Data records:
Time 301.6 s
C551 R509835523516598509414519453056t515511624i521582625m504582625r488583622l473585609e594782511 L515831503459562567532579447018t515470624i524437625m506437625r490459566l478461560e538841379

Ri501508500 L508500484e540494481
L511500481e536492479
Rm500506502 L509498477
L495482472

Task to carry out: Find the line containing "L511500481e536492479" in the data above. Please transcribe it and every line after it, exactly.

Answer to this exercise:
L511500481e536492479
Rm500506502 L509498477
L495482472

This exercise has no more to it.